Let me turn to positive action, not merely prohibition upon cutting, but actual positive advance in planting. My hon. Friend the Member for Bedford (Mr. Skeffington-Lodge) and myself both serve on the Committee now considering the National Parks Bill, and he will perhaps have in mind, as will the hon. Member for Westmorland (Mr. Vane), Clause 72, which grants to local authorities power within national parks to plant trees in order to preserve or enhance the beauty of the countryside and restore or improve derelict land. Further, for any national park or any area of outstanding beauty there is a 75 per cent. Exchequer grant for this purpose, to which should be added the equalisation grant. So in fact the Exchequer is paying, and is willing to pay, a very high proportion of the cost of replanting.

This is not a new policy. Circular 24 was issued in 1946 in conjunction with the Ministry of Transport and I think it would be as well if I quoted a couple of paragraphs from it: Many authorities take insufficient advantage of the pleasant effects that can be created by planting trees in urban areas, particularly where the buildings are drab and monotonous. Even where trees are planted full advantage is not always taken of the various decorative types available and not enough attention is paid to designing a planting scheme in harmony with the lay-out and architecture of the buildings. The Minister feels that fresh attention should be given to this question at the present time, when numerous and extensive reconstruction schemes are being put in hand. I must press on, it is the last sentence which I wished to quote: The employment of sound technical advice will also contribute to economy. We have in that circular, and in others, frequently advised the local authority to be careful with their advisers and to get expert advice before taking action.

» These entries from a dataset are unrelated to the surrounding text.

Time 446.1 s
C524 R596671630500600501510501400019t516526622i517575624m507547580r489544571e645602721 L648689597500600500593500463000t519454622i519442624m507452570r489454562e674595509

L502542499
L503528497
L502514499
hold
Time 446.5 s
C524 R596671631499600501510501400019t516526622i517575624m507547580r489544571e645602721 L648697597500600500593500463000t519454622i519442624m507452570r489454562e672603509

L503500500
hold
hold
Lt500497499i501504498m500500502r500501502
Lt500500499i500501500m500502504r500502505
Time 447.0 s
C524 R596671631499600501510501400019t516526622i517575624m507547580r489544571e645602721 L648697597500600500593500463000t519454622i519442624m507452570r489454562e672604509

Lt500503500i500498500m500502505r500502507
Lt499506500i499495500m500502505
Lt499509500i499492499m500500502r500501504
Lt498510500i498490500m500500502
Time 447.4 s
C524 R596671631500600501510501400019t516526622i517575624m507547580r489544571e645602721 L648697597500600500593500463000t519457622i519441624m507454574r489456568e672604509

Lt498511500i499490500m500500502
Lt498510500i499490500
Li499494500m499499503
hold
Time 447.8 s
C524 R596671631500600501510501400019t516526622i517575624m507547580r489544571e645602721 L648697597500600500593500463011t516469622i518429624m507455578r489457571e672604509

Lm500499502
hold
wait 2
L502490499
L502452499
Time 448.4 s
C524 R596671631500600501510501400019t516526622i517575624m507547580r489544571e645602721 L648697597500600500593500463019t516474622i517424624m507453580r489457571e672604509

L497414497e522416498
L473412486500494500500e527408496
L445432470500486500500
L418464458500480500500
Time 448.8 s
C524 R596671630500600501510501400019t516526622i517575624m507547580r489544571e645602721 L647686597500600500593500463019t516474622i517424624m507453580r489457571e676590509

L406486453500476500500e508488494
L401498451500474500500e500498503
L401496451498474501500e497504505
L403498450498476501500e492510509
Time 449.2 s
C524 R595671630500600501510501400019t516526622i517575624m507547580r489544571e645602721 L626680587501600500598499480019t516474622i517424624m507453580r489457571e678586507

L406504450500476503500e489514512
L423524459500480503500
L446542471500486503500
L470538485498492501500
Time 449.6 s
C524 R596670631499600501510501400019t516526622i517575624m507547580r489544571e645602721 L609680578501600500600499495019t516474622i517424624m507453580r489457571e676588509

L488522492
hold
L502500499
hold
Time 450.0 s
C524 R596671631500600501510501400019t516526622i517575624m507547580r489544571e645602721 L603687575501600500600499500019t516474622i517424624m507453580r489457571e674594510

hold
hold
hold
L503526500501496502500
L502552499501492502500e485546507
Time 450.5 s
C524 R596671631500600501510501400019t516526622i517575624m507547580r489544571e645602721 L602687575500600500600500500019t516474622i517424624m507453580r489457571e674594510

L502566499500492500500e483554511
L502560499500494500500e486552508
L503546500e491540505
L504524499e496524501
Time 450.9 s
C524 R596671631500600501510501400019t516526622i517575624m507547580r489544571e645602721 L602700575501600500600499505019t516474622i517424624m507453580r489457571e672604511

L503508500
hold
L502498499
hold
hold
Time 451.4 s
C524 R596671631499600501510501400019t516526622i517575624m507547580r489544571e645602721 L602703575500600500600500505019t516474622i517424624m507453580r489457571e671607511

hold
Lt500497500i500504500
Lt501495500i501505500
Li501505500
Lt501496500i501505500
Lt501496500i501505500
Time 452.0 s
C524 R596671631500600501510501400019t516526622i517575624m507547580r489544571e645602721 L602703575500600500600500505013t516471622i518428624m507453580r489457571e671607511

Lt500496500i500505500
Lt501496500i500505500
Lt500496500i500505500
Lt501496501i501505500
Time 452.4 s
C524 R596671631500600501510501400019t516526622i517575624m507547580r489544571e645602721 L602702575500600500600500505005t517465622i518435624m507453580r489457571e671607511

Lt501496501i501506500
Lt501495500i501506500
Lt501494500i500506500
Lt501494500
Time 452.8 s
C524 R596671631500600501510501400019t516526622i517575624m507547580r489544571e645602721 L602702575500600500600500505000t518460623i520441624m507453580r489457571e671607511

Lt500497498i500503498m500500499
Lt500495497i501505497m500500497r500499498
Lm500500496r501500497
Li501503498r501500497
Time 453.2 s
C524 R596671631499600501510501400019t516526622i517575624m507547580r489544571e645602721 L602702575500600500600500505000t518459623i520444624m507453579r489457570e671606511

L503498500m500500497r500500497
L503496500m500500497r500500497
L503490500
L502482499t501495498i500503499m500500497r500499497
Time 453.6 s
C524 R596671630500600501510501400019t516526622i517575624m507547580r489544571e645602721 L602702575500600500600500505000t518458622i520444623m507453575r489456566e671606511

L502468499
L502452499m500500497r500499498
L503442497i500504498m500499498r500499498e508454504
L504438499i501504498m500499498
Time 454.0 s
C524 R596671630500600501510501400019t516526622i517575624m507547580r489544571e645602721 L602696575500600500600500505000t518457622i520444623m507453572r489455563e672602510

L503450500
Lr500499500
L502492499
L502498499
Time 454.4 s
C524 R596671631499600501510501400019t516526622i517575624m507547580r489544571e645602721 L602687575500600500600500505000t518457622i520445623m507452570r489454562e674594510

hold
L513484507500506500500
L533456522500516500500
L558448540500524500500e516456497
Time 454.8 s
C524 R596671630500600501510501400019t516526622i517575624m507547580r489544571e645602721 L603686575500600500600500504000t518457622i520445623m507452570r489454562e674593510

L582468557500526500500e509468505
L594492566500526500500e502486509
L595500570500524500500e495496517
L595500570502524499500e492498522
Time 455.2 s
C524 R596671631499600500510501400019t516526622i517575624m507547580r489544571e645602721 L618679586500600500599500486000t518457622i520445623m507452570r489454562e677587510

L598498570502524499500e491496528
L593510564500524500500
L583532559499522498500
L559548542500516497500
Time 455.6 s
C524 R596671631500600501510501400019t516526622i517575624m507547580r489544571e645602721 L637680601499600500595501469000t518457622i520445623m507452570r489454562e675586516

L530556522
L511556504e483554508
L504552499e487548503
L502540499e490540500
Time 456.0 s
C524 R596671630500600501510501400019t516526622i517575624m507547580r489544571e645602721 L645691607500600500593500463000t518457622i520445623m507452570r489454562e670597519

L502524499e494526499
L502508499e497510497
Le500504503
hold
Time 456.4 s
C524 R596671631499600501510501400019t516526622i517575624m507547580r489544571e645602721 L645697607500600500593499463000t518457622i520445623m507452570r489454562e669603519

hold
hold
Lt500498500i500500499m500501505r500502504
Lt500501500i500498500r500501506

I have not the time, nor would I propose were there time, to deal at any length with the Forestry Commission and the system of dedication into which many owners of important woodlands do enter, by which they subject the whole of the woodlands to the control of the commissioners and obtain in exchange grants towards replanting. There are something like 3 million acres of private woodlands, and it has been estimated that something like two-thirds of that area may one day be under that system of control. This system became effective only last year so that we have within the term of our own Government made considerable advances in this matter.

Nor would I deal at length with the Ministry of Agriculture because apparently I am not competent to do so. My hon. Friend did suggest that tree planting officers under the Planning Act should be under the agricultural executive committees. I would suggest that that is inappropriate. Those committees work under Section 71 of the Act of 1947 and are charged with the duty of promoting agricultural development and efficiency. Agricultural efficiency is a very desirable thing, but it does not always conform with amenity. They are often quite separate issues, and it is difficult to see how an agricultural executive committee could have sole responsibility for amenity planting.

So the work goes on, with the Ministry of Town and Country Planning, the Forestry Commission, the Ministry of Agriculture, the Ministry of Transport—I feel like a veritable Pooh-Bah in this matter—the local authorities and the Park Planning Committees, powerfully aided as they will be by the National Parks Commission, all at work upon this subject. I would express the hope that in the future more and more local planning authorities will appoint tree planting officers and more and more local planning authorities will obtain tree preservation orders. We share the enthusiasm of my hon. Friend for the tree. In our youth we climb it; in our adolescence we make love under it, and when our day is done our bones lie under its long shadow. So may our enthusiasm for it grow and grow.

Adjourned accordingly at Eleven o'Clock.